Definition of Editing
Definition of Editing
We’re very excited and pleased that you’ve chosen this course to help improve your editing skills.
If you like this course, you may also be interested in delving further into English grammar with the Grammar Camp course, which will teach you the ins and outs of English grammar. It includes such topics as parts of speech like nouns, verbs, and modifiers; punctuation and spelling; and sentence parts and patterns.
Another course, Proofreading Camp, helps you polish your proofreading skills, and includes valuable information on proofreading format/layout, using proofreading software, and finding proofreading jobs.
Try them today!
Editing involves making revisions to and suggestions about the content of a document. It includes improving the accuracy of language, the flow, the organization and structure, and the overall readability of the text. It also involves checking for grammatical and spelling errors.
In other words, editing involves a detailed review of a document while making additions, deletions, or other changes to conform to a specific, agreed-upon standard in order to prepare the document for a specific audience. A document should be edited at least once before it is proofread.
An editor must have knowledge of the style to which the document at hand must conform and must have the ability to make quick, sound decisions. Editors must also pay attention to every word on the page; however, the types of changes an editor makes depend on whether the person is doing substantive editing or mechanical editing.
Substantive editing (also called developmental editing) deals with the organization and presentation of existing content. Substantive editing involves rephrasing for smoothness or improved clarity; reorganizing, reducing, or simplifying documentation; and modifying explanatory tables, graphs, and charts.

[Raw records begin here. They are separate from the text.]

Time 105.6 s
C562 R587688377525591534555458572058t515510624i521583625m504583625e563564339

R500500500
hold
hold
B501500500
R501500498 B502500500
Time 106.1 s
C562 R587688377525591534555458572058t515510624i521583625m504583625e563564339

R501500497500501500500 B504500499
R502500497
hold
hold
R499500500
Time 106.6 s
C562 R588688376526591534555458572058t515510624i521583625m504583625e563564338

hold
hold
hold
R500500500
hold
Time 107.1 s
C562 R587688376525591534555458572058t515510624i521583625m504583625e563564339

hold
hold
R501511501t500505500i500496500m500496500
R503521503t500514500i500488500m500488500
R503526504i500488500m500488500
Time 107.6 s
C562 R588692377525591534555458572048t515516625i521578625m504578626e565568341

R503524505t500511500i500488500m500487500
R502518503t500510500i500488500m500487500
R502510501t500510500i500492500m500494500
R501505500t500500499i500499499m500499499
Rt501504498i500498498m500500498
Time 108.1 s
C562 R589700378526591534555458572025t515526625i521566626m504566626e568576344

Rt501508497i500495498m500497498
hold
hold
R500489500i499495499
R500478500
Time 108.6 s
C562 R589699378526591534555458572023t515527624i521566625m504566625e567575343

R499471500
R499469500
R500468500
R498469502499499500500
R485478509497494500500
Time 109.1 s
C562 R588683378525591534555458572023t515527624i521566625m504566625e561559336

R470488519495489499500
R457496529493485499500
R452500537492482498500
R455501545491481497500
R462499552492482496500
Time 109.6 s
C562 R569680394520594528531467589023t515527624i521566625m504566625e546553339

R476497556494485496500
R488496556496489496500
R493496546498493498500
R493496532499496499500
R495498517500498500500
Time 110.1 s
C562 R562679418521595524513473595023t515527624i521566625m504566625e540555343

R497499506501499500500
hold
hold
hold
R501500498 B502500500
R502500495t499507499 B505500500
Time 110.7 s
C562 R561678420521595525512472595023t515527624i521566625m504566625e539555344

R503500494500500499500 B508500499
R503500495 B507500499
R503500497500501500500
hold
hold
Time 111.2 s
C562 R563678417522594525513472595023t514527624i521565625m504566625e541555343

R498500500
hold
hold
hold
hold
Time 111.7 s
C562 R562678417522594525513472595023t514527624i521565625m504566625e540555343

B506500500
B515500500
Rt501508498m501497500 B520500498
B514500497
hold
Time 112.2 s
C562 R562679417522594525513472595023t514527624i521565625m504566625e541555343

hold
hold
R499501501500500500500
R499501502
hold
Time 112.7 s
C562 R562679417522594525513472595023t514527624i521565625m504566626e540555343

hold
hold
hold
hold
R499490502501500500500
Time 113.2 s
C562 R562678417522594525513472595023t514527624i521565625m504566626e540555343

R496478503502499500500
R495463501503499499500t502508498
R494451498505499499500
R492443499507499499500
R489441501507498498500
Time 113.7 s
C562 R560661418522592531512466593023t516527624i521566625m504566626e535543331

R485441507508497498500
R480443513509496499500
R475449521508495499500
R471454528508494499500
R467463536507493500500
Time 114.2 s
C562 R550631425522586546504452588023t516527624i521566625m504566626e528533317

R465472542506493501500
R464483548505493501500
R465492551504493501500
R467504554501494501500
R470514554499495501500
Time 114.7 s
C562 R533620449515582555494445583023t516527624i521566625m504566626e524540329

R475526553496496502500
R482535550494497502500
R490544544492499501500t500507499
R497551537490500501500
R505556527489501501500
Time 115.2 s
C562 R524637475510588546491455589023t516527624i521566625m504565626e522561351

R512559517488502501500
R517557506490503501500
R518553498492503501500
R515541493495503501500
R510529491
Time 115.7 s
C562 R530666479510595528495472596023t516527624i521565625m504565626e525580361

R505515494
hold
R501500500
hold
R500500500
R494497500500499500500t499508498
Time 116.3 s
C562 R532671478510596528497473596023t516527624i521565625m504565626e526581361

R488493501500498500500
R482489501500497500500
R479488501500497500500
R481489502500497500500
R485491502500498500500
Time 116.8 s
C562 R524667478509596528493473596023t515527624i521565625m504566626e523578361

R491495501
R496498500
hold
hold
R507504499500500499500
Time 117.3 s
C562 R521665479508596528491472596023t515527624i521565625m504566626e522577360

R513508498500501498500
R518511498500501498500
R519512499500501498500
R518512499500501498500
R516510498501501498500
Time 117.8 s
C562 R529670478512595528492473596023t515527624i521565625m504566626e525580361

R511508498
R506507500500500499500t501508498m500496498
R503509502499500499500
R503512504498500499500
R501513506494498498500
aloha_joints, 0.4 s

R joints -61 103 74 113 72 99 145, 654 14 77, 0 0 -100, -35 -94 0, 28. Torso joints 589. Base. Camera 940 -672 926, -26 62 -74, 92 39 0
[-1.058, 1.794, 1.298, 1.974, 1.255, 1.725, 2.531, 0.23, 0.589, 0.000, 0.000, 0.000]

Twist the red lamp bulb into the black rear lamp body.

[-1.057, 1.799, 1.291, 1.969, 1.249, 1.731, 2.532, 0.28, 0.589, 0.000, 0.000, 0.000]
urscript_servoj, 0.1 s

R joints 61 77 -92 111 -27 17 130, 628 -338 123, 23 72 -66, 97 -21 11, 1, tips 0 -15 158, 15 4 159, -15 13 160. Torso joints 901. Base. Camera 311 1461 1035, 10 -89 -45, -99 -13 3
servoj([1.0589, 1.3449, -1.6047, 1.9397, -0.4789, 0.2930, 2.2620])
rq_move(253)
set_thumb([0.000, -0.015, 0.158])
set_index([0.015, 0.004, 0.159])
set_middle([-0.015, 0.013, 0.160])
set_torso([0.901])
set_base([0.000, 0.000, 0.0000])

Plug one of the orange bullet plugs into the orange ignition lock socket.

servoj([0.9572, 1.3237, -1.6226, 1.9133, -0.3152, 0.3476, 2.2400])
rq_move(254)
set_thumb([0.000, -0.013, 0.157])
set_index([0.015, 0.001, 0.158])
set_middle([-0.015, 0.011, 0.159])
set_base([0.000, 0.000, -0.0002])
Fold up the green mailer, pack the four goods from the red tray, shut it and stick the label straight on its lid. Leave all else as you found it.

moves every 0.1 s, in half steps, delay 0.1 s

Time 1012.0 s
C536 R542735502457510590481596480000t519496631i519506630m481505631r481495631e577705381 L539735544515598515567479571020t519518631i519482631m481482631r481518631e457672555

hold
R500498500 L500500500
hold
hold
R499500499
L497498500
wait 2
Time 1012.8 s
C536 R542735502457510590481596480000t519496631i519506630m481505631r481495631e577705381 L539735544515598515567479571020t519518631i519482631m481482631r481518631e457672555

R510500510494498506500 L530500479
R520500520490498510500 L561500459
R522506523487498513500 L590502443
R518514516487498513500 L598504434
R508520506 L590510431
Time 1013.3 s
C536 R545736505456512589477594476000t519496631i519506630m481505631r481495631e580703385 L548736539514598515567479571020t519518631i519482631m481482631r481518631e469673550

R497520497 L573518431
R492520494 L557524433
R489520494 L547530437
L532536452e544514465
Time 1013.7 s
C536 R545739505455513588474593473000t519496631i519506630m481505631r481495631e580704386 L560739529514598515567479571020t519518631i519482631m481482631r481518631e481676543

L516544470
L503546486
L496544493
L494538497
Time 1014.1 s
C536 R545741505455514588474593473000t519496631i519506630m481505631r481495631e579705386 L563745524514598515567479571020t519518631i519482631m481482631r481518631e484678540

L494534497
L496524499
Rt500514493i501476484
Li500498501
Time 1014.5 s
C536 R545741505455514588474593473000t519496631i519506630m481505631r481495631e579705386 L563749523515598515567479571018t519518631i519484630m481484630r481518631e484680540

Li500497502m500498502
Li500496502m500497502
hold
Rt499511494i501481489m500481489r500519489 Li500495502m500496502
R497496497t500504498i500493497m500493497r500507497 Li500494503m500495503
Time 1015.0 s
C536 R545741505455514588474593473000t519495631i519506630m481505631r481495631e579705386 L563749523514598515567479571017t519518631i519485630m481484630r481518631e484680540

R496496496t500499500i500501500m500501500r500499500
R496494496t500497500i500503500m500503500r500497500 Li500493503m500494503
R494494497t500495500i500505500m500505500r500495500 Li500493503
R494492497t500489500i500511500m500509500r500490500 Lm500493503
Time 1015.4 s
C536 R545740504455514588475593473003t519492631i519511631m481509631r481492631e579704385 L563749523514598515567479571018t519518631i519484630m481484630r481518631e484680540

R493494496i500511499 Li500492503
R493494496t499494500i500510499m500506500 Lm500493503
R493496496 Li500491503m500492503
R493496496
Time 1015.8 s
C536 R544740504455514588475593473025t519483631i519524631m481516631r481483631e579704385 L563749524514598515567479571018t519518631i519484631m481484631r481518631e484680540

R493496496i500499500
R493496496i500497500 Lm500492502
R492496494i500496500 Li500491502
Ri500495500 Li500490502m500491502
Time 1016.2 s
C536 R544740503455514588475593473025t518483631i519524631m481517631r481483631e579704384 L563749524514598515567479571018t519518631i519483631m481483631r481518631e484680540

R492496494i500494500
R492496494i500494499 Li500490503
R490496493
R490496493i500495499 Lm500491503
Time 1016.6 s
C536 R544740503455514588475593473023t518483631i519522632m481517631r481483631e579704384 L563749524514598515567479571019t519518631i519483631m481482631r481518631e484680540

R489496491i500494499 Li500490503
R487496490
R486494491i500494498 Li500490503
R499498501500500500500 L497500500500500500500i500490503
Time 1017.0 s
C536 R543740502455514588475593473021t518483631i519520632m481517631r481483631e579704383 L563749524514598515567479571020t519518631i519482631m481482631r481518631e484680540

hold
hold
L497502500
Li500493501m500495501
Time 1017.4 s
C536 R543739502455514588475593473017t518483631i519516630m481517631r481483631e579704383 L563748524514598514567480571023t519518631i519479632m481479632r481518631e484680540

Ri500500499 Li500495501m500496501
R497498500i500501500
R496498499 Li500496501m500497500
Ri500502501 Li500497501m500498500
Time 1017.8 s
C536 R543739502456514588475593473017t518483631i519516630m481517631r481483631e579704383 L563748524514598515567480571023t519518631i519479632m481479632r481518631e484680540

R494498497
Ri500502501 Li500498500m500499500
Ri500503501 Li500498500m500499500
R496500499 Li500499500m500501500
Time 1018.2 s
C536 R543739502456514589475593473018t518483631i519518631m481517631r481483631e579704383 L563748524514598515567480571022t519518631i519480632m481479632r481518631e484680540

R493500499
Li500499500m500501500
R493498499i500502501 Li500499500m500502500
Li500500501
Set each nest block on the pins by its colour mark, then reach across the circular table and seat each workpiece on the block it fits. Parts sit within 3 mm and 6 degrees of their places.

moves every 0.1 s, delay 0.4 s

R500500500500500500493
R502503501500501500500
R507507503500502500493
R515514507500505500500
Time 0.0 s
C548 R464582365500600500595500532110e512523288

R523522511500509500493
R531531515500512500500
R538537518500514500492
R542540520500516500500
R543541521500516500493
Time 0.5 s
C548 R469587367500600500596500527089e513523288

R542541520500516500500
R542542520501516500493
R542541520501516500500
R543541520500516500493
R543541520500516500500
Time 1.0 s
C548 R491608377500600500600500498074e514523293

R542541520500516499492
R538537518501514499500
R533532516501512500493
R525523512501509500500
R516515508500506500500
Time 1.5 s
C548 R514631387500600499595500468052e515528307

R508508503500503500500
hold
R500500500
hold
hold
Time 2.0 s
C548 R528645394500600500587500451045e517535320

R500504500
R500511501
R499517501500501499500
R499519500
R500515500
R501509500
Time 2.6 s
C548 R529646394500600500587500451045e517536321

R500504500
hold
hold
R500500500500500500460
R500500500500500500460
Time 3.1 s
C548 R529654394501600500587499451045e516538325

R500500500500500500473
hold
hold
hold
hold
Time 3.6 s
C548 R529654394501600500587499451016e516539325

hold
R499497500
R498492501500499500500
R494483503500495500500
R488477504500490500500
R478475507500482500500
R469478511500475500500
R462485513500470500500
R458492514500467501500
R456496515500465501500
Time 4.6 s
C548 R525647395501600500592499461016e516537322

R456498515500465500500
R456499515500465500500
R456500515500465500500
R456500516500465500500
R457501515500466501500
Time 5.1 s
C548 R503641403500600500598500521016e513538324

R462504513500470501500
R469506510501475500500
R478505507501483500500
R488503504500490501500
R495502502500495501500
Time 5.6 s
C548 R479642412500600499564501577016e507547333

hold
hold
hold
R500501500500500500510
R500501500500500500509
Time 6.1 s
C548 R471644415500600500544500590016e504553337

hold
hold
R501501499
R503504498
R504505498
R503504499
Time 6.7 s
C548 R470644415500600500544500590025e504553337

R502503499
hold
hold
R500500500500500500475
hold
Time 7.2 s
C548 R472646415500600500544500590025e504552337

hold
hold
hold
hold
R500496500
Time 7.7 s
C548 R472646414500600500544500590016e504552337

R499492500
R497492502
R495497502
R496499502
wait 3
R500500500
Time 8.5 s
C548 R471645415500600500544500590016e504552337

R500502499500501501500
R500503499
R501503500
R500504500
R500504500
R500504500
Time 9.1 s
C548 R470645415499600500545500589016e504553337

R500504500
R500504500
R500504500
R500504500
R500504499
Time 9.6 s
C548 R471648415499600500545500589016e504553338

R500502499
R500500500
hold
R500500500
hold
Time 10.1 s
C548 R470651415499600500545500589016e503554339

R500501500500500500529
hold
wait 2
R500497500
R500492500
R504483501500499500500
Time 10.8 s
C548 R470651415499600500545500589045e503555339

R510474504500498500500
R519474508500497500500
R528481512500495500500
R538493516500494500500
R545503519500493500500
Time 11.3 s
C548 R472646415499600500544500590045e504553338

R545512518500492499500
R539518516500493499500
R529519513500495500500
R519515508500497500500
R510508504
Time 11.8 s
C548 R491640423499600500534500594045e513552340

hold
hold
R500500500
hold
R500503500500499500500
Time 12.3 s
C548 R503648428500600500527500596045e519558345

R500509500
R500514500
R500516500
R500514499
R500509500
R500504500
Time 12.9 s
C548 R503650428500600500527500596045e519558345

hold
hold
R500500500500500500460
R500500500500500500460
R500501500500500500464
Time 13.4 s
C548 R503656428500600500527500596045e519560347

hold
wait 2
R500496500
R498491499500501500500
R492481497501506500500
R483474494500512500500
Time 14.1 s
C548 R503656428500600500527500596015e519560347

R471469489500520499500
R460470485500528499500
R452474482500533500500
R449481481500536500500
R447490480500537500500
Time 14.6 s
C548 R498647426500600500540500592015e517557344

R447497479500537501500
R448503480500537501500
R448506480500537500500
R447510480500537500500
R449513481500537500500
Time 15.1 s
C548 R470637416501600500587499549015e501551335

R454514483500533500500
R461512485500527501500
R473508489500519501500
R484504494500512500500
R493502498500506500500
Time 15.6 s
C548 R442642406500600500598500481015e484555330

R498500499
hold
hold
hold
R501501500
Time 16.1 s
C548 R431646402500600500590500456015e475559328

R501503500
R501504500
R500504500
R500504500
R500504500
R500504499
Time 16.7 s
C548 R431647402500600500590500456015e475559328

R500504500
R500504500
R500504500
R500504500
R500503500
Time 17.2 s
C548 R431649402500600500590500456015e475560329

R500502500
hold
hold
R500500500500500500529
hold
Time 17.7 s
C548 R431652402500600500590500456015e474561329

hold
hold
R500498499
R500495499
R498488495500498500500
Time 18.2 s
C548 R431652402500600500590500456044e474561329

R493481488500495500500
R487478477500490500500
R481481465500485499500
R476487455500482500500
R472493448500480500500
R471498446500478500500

Mechanical editing requires an editor to look for consistency in capitalization, spelling, hyphenation, and table formatting, as well as the use of abbreviations, punctuation, and numbers. An editor must also root out differences between the text and the tables, illustrations, and citations. While mechanical editing may seem a lot like proofreading, remember that editing is more comprehensive than proofreading. Mechanical editing can affect the content of the document, while proofreading should never affect the content of the document. We'll talk a little bit more about the differences between editing and proofreading shortly.
Editing requires not only English language skills but also the intuition to know, at a glance, what is right or wrong on the page.
An editor must gain a "feel" for a project's meaning and intention. An editor must look for consistency and clarity and should be able to look at any piece of writing without bias.
An experienced editor recognizes unusual figures of speech and peculiar usage. He or she will know when to make an actual change, when to suggest one, and how to do so tactfully. Helping the author find his or her "voice" is a part of this process.
In work done by an effective editor, the mechanics are seamless and nothing is taken away from the author's message or the reader's experience.
Although there is a certain degree of overlap in the types of work done by editors and proofreaders, the editing and proofreading processes should be kept separate.
Editing should be the first thing done to a manuscript after it has been written. A document might go through several rounds of editing, and each round of editing might necessitate massive changes to the content of the document. The ultimate goal of the process of editing is to help hone the message or story.
Proofreading should be the final step in manuscript preparation and should be performed subsequent to editing. If the goal of editing is to help craft a better message, the goal of proofreading should be to make sure the message is error free.
Proofreading is a careful and methodical search for misspellings, typographical errors, and omitted words or word endings.
Proofreading is most effectively done by someone unfamiliar with the work. Errors may be difficult to spot in one's own work or a familiar document because the eye sees what it expects to see. If you proofread your own document, you may end up reading what you intended to write instead of what you actually wrote. Most people devote only a few minutes to proofreading with the hope they will catch the glaring errors that jump out from the page. However, after a writer has been working long and hard on a document, a second set of eyes will be able to catch many mistakes the author might otherwise miss.
Proofreading must go beyond simply using a spell-checker, style checker, or text analyzer feature on a computer, as these tools are not reliable.
Anomalies such as different language sets (e.g., American, Australian, or British English), faulty assumptions about grammar and sentence structure (made by the program), embedded information, and field-specific terminology mean that a document must be reviewed thoroughly without relying on the spelling or grammar checkers.
A proofreader looks for the kinds of mistakes that are left behind by computer spell-checkers, such as commonly confused homonyms like their/there/they're, which/witch, and its/it's.
We'll get into the specifics of editing throughout this training module, and we'll talk more about proofreading in another training module. For now, suffice it to say that editing involves a detailed analysis of the content of a document. It involves a thorough examination of the text, as well as the quality of the writing. Editing is comprehensive, and editors need to be prepared to work intensely on a document to perform a quality edit.
Proofreading involves a final review of a document to detect any minor problems with grammar, spelling, or punctuation.